We can use feature importances (see Figure 7) and directional effects observed from t tests (see Table 4) to make assumptions about groups that conduct suicide bombings. The most important feature in predicting whether groups engage in suicide bombing is their use of explosive vehicles to conduct attacks. That is, groups that engage in suicide bombings use explosive vehicles significnatly more often than groups that do not engage in suicide bombings.
Terrorist groups that use suicide bombing are also more likely to claim responsibility for their attacks than their counterparts, suggesting the former seek notoriety for their deeds. That is, these groups are forthcoming and tend not to hide in the shadows.
Finally, groups that engage in suicide bombings tend to provide significantly more services than groups that do not engage in suicide bombings. According to OEF researchers, some violent groups seek legitimacy and international support through service provision (see Heger & Jung, 2015).

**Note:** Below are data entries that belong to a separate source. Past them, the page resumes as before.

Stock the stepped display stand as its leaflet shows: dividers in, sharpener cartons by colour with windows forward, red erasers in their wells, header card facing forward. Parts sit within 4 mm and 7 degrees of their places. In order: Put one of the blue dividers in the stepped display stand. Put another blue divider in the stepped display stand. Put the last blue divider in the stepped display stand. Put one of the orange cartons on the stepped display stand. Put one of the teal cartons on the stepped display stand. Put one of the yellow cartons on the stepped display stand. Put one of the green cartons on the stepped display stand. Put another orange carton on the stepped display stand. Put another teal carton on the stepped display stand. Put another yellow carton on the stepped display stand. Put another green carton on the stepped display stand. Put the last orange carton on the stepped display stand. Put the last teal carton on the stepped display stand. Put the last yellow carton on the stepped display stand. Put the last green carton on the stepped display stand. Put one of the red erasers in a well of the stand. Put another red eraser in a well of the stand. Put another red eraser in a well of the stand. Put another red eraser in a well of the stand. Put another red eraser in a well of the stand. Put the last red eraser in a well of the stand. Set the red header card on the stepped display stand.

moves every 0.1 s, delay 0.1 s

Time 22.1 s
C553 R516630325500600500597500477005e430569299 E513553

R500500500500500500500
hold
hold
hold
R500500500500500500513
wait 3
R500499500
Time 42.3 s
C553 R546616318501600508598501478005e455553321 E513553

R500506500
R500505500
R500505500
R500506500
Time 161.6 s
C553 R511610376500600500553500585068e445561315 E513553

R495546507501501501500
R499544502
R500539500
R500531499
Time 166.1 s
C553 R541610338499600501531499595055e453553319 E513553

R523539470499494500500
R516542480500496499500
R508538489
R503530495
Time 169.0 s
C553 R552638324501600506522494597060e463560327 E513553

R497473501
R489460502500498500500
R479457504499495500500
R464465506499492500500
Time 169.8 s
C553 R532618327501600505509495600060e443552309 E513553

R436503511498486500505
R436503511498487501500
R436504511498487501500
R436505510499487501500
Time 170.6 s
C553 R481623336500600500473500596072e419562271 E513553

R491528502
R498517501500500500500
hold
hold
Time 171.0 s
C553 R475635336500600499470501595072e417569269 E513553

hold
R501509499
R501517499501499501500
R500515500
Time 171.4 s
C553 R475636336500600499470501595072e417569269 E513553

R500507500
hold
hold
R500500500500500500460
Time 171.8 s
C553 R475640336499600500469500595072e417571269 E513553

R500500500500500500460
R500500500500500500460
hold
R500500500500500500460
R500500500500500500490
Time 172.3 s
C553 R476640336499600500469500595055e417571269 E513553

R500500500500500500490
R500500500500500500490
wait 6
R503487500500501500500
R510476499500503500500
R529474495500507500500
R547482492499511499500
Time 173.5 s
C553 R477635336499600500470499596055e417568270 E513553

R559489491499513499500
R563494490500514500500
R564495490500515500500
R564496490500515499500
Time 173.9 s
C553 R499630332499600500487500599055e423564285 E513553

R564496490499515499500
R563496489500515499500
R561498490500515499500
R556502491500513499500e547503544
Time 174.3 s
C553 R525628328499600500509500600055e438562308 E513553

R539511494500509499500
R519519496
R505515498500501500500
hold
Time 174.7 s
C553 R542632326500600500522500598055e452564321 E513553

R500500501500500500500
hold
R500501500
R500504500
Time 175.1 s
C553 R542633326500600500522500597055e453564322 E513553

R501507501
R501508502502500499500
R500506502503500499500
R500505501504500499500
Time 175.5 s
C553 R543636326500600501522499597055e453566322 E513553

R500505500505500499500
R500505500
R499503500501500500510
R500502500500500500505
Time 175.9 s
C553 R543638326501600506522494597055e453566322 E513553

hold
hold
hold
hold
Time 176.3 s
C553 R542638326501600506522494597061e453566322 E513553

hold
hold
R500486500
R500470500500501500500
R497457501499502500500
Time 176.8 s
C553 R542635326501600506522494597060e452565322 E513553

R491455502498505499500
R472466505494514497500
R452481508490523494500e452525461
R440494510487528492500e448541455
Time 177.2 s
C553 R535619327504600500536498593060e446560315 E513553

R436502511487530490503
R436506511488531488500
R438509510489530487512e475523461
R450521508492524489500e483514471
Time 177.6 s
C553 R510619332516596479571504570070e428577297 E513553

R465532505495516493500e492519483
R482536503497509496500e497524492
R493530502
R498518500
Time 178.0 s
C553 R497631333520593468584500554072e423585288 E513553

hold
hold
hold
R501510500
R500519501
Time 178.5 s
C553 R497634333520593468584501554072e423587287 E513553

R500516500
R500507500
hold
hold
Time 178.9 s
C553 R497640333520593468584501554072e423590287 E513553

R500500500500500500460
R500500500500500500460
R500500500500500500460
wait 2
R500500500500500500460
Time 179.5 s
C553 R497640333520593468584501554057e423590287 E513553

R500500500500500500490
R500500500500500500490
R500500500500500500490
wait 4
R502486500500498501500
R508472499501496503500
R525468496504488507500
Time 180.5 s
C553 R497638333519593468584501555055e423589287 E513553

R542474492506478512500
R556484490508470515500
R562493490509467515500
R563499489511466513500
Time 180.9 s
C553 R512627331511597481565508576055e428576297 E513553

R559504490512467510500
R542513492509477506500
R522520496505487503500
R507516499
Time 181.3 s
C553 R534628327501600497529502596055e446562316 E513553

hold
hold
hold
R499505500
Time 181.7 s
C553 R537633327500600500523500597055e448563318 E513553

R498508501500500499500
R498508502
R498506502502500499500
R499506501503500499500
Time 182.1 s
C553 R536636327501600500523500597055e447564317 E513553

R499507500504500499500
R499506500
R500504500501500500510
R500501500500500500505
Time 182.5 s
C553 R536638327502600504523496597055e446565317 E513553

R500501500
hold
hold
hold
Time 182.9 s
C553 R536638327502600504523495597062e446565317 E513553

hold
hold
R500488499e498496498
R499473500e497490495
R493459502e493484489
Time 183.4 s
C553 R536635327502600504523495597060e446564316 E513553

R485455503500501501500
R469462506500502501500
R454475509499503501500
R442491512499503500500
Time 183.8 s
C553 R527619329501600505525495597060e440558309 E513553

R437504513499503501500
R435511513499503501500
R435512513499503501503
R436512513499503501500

Taken together, this work suggests authorities and individuals should be particularly vigilent in areas that have a high density of vehicles. Authorities should monitor terriost groups that have claimed responsibility for suicide bombings in the past -- particularly those that provide services for their communities.
Heger, Lindsay L. and Danielle F. Jung (2015) Negotiating with rebels: The effect of rebel service provision on conflict negotiations. Journal of Conflict Resolution, 61, 1203-1229.